Warnings and Precautions
Drug Interactions
Due to potentiation of hypotensive effect, postural hypotension may occur when niacin is administered with vasoactive drugs or ganglionic blocking agents.
Although sometimes used in combination, there have been isolated reports of rhabdomyolysis in patients taking niacin and lovastatin. A causal relationship with niacin has not been established. It is not known if there is an interaction with other HMG-CoA reductase inhibitors. Patients should be advised to report unexplained muscle pain, tenderness or weakness to their physician.

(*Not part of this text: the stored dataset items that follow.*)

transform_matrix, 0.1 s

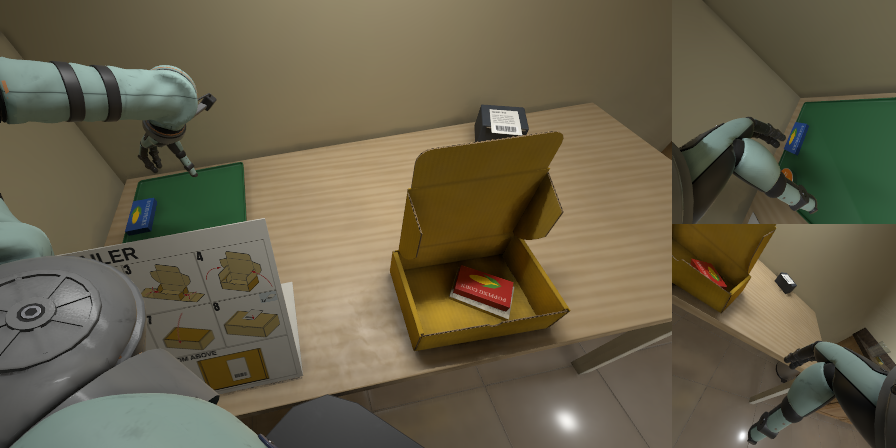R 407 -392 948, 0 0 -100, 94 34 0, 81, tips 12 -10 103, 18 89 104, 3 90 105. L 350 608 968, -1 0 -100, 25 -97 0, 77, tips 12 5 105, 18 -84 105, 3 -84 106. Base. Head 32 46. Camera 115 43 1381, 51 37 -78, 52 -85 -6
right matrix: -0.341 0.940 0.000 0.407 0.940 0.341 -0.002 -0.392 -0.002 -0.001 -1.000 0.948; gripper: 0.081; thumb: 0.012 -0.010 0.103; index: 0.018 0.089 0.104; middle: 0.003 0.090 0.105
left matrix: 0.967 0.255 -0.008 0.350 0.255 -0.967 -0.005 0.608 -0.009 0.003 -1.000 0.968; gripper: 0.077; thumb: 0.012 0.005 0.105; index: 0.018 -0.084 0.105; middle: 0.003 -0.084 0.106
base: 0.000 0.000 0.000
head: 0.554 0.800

Because niacin can cause hyperglycemia, dosage adjustment of insulin or oral antihyperglycemic therapy may be required in diabetic patients.

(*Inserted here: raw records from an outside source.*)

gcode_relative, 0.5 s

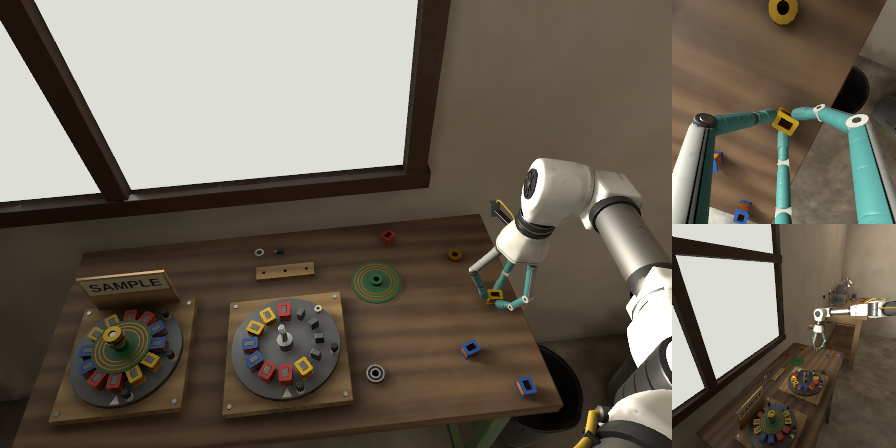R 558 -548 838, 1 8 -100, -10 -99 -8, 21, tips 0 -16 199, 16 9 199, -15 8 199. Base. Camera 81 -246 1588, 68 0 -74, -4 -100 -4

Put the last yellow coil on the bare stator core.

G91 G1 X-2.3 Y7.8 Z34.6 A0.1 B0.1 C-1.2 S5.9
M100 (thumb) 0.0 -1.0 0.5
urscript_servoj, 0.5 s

Niacinamide has been reported to increase the blood levels of primidone and carbamazepine when taken concurrently.
Hepatic/Biliary/Pancreatic
Patients with gallbladder disease, history of jaundice or liver disease should be monitored closely while on niacin or niacinamide. Liver function tests (LFTs) should be conducted at baseline, and every 6 to 12 weeks during the first year, then periodically thereafter. If there are persistent unexplained elevations in serum transaminases more than 3 times the upper limit of normal or if the LFTs are associated with fever, nausea and/or malaise, therapy should be discontinued.
Endocrine and Metabolism
Mean changes in fasting blood glucose levels in well-controlled clinical trials were generally transient and modest. In patients with diabetes, an adjustment or change in diet and/or hypoglycemic treatment may be necessary for blood glucose control. Patients with impaired fasting glucose may require initiation of hypoglycemic treatment if they develop diabetes. Periodic monitoring of blood glucose concentration during niacin or niacinamide therapy is advised especially in the early phase of treatment.

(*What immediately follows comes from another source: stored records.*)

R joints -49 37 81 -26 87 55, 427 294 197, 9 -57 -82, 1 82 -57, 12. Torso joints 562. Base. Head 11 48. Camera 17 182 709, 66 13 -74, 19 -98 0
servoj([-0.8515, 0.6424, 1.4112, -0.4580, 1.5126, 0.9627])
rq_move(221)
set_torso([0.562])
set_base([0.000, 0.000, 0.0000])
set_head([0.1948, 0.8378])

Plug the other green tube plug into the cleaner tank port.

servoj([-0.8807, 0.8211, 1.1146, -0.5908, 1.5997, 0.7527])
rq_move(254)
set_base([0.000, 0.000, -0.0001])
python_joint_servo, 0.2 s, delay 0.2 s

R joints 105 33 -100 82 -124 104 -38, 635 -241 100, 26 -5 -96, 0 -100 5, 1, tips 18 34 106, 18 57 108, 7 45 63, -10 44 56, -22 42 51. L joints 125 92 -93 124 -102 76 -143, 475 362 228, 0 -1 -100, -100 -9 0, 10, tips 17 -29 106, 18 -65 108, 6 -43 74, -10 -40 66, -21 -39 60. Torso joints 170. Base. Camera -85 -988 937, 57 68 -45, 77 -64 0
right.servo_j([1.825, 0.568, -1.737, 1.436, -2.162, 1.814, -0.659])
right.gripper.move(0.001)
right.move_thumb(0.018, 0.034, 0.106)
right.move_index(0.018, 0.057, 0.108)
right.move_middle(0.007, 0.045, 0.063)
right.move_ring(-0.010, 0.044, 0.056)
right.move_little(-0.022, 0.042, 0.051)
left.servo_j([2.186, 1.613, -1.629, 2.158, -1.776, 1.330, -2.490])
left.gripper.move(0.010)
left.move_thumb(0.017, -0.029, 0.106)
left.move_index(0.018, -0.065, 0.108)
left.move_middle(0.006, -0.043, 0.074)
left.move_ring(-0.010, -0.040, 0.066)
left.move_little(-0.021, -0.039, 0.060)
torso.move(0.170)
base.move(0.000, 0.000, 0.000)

Hyperuricemia may occur during niacin treatment and in general, once it occurs, it may remain during the duration of the treatment. Periodic monitoring of uric acid is advised. Niacin must be used with caution in patients predisposed to gout (see Contraindications).
Special Populations
Musculoskeletal
A small number of cases of myopathy with niacin monotherapy have been reported. Myopathy and rhabdomyolysis have also been reported with concurrent statin therapy. The true incidence of muscle side effects is unknown.
Drug-Laboratory Interactions
Niacin may cause false elevation in fluorometric determinations of urinary catecholamines and false-positive results may be obtained for urinary glucose when Benedict's reagent is used. Niacin has also been reported to cause false-positive results for blood bilirubin tests.
Pregnant Women
Niacin and probably niacinamide are compatible with pregnancy when the recommended daily allowance is used; however, safety of niacin, used at higher doses in lowering elevated serum cholesterol in pregnancy, has not been established. Fetal abnormalities have not been reported. Animal reproduction or teratology studies have not been conducted and thus it is unknown if fetal harm can occur using niacin at doses used for lipid disorders.
Nursing Women
Niacin and niacinamide distribute into breast milk. Problems have not been reported with intake of normal daily requirements, but there is no information pertaining to higher doses used in the treatment of dyslipidemia.
Contraindications
Patients with a known hypersensitivity to niacin or niacinamide or to any ingredient in the formulation or component of the container.
Patients with active liver disease, peptic ulcer disease, hyperuricemia with a history of gouty arthritis or uncontrolled hyperglycemia.
Niacin specifically is contraindicated in patients with severe hypotension.
Overdose
For management of a suspected drug overdose, CPhA recommends that you contact your regional Poison Control Centre. See the eCPS Directories section for a list of Poison Control Centres.